Rice Diet

vegetarian diet plans

When you hear the name, you might think that the Rice Diet is just another wacky diet fad. The assumption couldn't be further from the truth.

What Is The Rice Diet?

The Rice Diet is a three-phase, low-fat, out-patient program for people who want to achieve total wellness. The clinic has been operating in Durham, North Carolina, since 1939, and has helped many people overcome health-related problems such as diabetes, obesity, hypertension, and heart disease. The average time most people spend at the facility is four to eight weeks; some people come for as little as two weeks, and others stay until they have achieved all of their weight and health goals. The staff at the Rice Diet Center understand that diet is only one part of a total wellness program, and they explore the psychology of behaviours that lead to poor health habits in order to help people conquer those poor habits.

How Much Does It Cost?

Treatment and supervision at the Rice Diet Center costs $2300 for the first week, $1000 for the second week, $800 for the third week, and $700 for the fourth week. Weeks five through twelve are $539 each, and each week after twelve is $490. Those rates include a physical examination, routine lab work, daily classes and activities, 21 meals each week, and daily medical care. Lodging is not included in the price. Also not covered are elective individual therapy and special workshops. The costs for the program are not covered by Medicare or third-party insurers, but some of those costs may be tax-deductible.

What Kind Of Diet Is It?

The Rice Diet program is a very low-fat vegetarian plan -- at least for the first two phases. Phase one, which should be followed only under close medical supervision, permits only grains and fruits. Phase two allows vegetables, beans, and a weekly serving of fish.
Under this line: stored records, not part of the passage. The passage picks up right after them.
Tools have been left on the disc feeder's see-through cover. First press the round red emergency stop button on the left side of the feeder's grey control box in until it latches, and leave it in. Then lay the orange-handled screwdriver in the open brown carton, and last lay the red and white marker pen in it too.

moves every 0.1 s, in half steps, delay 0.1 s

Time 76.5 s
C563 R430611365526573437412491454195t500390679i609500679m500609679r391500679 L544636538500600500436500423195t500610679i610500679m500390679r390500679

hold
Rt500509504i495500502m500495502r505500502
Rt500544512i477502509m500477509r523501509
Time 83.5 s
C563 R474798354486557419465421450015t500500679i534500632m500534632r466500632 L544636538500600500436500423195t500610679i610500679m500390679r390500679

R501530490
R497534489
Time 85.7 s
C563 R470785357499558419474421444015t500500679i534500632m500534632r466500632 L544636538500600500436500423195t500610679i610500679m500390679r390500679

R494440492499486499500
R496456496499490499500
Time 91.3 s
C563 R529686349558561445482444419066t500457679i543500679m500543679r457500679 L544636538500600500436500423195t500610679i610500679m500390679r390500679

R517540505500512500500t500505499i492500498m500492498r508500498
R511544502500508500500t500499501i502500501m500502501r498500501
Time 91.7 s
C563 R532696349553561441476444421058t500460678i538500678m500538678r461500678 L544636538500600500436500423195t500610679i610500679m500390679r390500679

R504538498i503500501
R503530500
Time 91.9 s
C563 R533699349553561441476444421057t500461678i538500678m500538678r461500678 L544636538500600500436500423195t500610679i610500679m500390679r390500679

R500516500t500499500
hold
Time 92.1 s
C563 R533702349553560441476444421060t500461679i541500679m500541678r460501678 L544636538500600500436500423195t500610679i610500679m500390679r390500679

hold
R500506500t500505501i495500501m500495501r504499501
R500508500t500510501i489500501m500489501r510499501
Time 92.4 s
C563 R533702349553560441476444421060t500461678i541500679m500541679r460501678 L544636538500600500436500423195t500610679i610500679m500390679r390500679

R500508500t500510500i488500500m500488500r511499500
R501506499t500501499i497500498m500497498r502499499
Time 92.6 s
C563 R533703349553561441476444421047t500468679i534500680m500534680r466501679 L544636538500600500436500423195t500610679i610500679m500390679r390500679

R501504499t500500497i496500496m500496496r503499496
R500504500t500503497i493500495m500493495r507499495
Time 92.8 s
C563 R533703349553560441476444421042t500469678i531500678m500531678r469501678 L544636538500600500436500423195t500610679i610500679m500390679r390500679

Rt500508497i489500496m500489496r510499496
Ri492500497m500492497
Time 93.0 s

You stay on this vegetarian regimen until your goal is reached, when you may proceed to phase three. Phase three adds non-fat dairy products and additional fish. At no time is caffeine allowed, and salt is highly restricted.

What Classes Are Offered?

Classes are taught by a diverse staff of very highly-educated and respected personnel, including Dr. Robert Rosati, Kitty Rosati RN, and Dr. Francis Neelon. Other staff include fitness and yoga instructors, clinical psychologists, and religious leaders. The diverse staff is well-equipped to handle the needs of the whole person as total wellness is pursued.

Among the various classes offered at the clinic as part of the program are sessions like these:

  • The Biology of Disregulated Eating
  • Conflict Resolution
  • Cooking Classes
  • Craving Management
  • Emotional Eating
  • Meal Planning
  • Mindfulness Meditation for Binge Eating
  • Recovering From Relapse
  • Staying Motivated: Exercise Tips to Last a Lifetime
  • Tips for Eating Out
  • Understanding and Interpreting Food Labels

What Will The Day Be Like?

A sample schedule for a typical weekday at the Rice Center might look something like this:

  • 7:30 a.m., medical check-in
  • 8:00 a.m., breakfast
  • 9:45 a.m., yoga and stretching
  • 11:15 a.m., support groups
  • 12:00 p.m., lunch
  • 1:30 p.m., lectures and classes
  • 5:00 p.m., dinner

Individual exercise, individual therapy, socializing, and other wellness-centered activities are encouraged throughout the day, and on certain days special programming is provided -- like the weekly Fireside Chat, a question and answer session with Dr. Rosati and Dr. Neelon.

Does It Work?

The staff at the Rice Diet Center have compiled amazing statistics on the numbers of people who have been helped by the program.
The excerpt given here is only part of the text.